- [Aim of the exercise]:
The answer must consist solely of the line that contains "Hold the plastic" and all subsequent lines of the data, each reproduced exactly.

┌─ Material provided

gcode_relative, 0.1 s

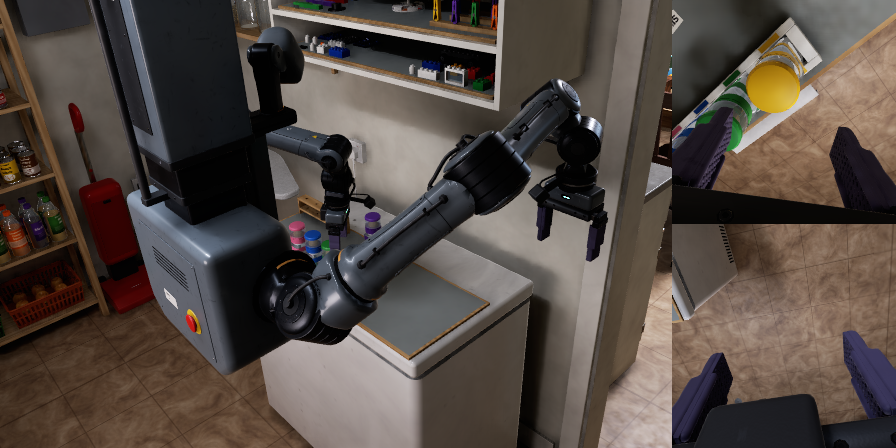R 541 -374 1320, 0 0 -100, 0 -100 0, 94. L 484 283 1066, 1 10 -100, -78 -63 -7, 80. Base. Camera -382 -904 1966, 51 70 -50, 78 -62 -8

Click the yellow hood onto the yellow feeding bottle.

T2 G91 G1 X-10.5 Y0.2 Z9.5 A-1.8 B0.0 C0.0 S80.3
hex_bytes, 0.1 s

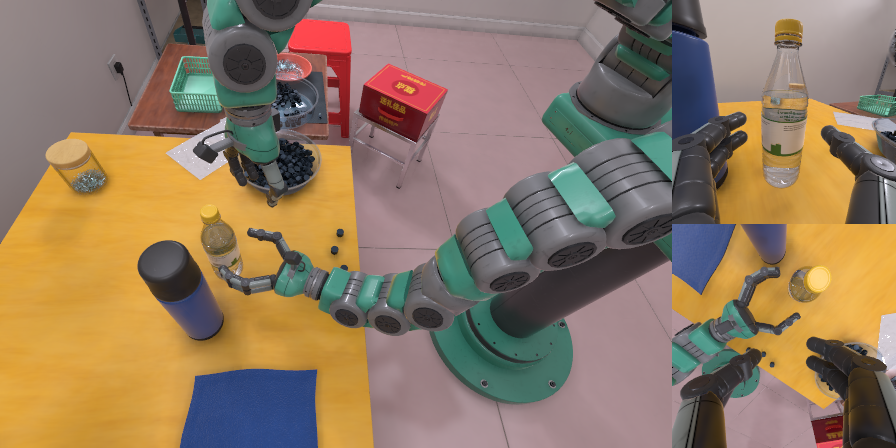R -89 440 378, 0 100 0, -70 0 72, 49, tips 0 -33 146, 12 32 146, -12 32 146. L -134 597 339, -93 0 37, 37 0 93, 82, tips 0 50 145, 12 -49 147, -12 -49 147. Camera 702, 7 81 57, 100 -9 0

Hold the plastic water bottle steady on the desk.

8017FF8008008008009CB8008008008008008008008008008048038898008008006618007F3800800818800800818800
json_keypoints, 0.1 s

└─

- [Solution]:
Hold the plastic water bottle steady on the desk.

8017FF8008008008009CB8008008008008008008008008008048038898008008006618007F3800800818800800818800
json_keypoints, 0.1 s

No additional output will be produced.